It’s completely understandable. If you’re a first-time candidate invited to an all-candidates meeting sponsored by a very active and vocal advocacy group, you might think twice about going.

It’s completely understandable.

If you’re a first-time candidate invited to an all-candidates meeting sponsored by a very active and vocal advocacy group, you might think twice about going.

And if your party has a position that that advocacy group is strongly opposed to, well, you get the drift.

We hope that was not the reason Steve Darling was apparently double-booked on the evening of April 18 when BROKE hosted its all-candidates meeting (see story on page 9).
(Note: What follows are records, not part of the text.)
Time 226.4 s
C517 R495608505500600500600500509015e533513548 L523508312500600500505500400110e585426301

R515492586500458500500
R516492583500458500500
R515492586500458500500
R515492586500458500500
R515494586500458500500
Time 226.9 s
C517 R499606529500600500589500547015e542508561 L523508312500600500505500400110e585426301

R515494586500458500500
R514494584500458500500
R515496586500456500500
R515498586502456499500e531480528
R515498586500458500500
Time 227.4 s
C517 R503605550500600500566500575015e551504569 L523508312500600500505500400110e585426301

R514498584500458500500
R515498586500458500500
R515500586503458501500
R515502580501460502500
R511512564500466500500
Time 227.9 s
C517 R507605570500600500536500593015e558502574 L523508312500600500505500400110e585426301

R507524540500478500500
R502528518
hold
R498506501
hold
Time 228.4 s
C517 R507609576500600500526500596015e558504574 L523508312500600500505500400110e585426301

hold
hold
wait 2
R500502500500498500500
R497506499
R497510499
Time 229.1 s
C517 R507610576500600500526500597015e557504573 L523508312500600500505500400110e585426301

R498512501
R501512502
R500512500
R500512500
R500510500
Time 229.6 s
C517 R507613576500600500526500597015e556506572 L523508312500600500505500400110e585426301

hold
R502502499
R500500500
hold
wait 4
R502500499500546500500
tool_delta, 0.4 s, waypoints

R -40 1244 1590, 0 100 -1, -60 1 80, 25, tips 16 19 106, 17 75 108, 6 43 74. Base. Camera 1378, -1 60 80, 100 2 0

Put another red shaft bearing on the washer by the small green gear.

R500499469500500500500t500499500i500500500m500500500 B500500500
But it wouldn’t be the first time a political party decided to play dodgeball with the media and/or the public in an election campaign.

The federal Conservatives were caught red-handed in the last federal election keeping their candidates hidden from the media.

Their strategy was simple: See no candidates, question no candidates, and hope voters believe the ads and vote their prejudices.

It’s a cynical strategy, and it does a great disservice to democracy. And it shows a particular disdain for voters.

There were a couple of other all-candidates meetings in the Lower Mainland last week where the Liberal candidates were no-shows.

We hope this is all a coincidence.

Because if it is some part of a cynical game plan, then that alone should disqualify those candidates from receiving a voter’s support.

 A large part of democracy is just showing up.

It takes guts to run for office and it takes guts to stand up for unpopular positions.

And, yes, newbie candidates will be tested with questions they haven’t yet mastered the answers to. That’s to be expected. But voters understand it takes time to learn all the details, and they understand when a candidate is inexperienced.

What is much harder to understand is how a candidate who is playing hide-and-seek with voters and/or the media can promise to stand up for constituents in their riding when they can’t even face the voters in a campaign.